Chapter Twelve Traitors and other Friends


Fiona sat on the bank of the stream, dangling her sword in the water. The sunlight caught the blade and created sparkling motes that rippled along the water’s surface, mesmerizing her. The sword was superbly crafted, probably worth more coins than she’d ever possessed. Yet she was angry at the sword, for the magical weapon hadn’t deigned to speak to her for several hours.

“Damn Dhamon Grimwulf,” she said, looking up and noticing him talking with Ragh and Maldred.

“Damn him for everything.” She blew the gnats away, then turned the blade so she could observe her acid-scarred reflection in it. “I look like a monster, every bit as awful as the three of them.” She stared at her face, not noticing that the runes along the blade had begun to glow faintly blue. “Worse than a monster.”
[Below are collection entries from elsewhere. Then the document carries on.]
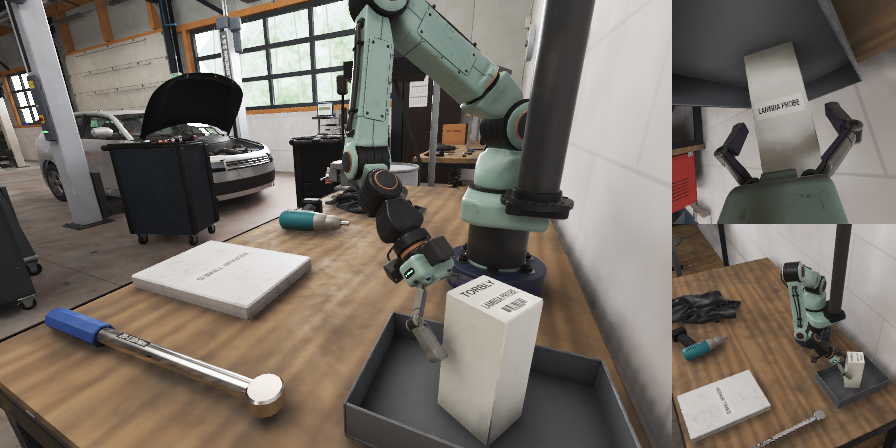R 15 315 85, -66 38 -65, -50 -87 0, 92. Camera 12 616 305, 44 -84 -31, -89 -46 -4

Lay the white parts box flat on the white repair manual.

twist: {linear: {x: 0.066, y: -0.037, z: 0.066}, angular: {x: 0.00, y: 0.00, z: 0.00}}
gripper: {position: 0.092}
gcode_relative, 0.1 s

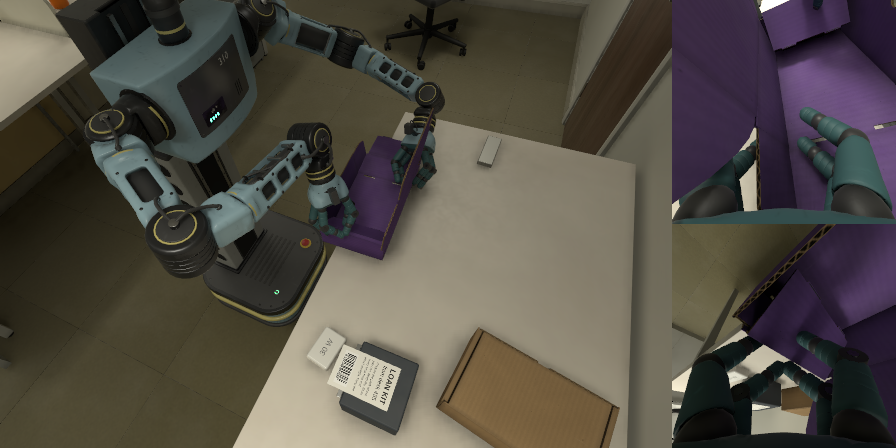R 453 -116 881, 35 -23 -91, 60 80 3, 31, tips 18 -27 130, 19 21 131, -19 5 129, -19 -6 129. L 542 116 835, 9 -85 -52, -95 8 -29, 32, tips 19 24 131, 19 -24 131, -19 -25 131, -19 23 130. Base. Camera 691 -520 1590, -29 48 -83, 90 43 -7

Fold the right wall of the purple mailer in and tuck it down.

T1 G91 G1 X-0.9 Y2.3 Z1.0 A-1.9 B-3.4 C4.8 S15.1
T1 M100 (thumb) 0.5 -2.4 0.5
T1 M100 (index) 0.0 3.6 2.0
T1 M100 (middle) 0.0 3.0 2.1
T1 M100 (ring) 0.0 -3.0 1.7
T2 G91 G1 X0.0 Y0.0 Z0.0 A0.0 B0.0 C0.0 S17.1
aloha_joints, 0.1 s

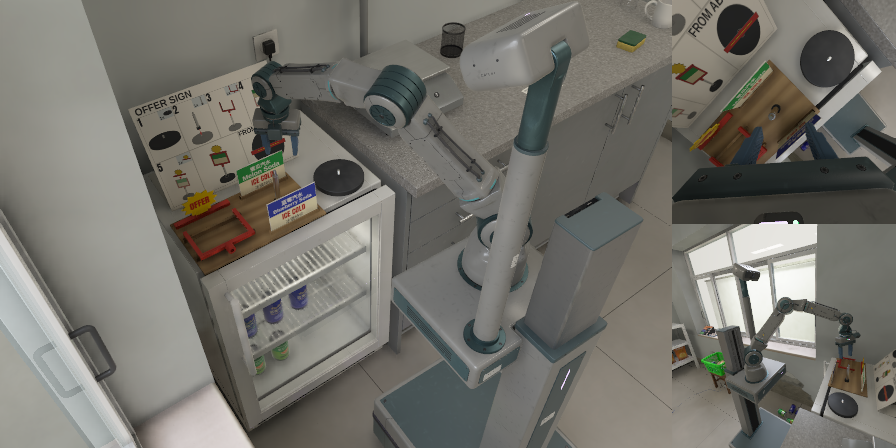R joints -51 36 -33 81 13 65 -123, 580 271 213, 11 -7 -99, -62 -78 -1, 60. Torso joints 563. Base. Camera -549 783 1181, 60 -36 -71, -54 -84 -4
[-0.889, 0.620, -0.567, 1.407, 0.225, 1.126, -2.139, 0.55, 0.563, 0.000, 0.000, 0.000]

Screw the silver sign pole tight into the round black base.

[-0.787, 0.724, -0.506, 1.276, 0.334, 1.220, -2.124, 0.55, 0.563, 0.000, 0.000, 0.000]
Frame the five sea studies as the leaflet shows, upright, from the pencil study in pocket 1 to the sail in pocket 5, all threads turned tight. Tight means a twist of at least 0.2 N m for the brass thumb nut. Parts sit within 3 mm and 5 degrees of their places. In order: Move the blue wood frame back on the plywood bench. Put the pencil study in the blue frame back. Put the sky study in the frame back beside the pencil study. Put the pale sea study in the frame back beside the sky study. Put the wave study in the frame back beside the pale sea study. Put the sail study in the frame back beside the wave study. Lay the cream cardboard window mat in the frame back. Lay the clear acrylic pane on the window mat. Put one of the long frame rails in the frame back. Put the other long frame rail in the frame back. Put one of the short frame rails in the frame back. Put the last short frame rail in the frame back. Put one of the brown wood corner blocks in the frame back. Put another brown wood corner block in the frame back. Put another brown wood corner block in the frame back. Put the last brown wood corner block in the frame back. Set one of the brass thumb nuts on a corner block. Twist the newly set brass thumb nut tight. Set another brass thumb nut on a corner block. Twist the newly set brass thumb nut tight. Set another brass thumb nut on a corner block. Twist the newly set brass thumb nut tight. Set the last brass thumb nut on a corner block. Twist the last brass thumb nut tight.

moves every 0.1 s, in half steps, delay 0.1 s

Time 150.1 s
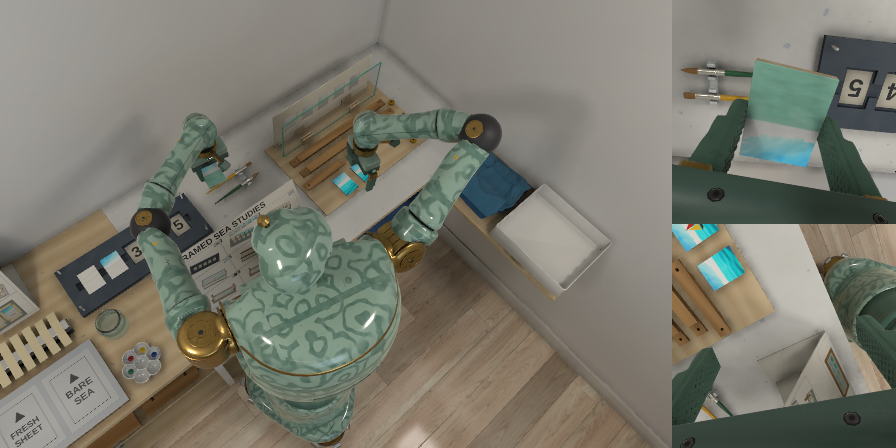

What you seek, the sword told her, breaking its long silence. The female Knight stood up, feeling the sword tug her away from the stream. What you seek.

She glanced once more at her companions—the traitorous ogre-mage, the wingless draconian, and Dhamon, who did not look so far removed from a black spawn himself now. “Monsters, the lot of them.”

Where was Rig? she wondered.

What you seek.

“Just what do I seek?” Fiona asked the sword.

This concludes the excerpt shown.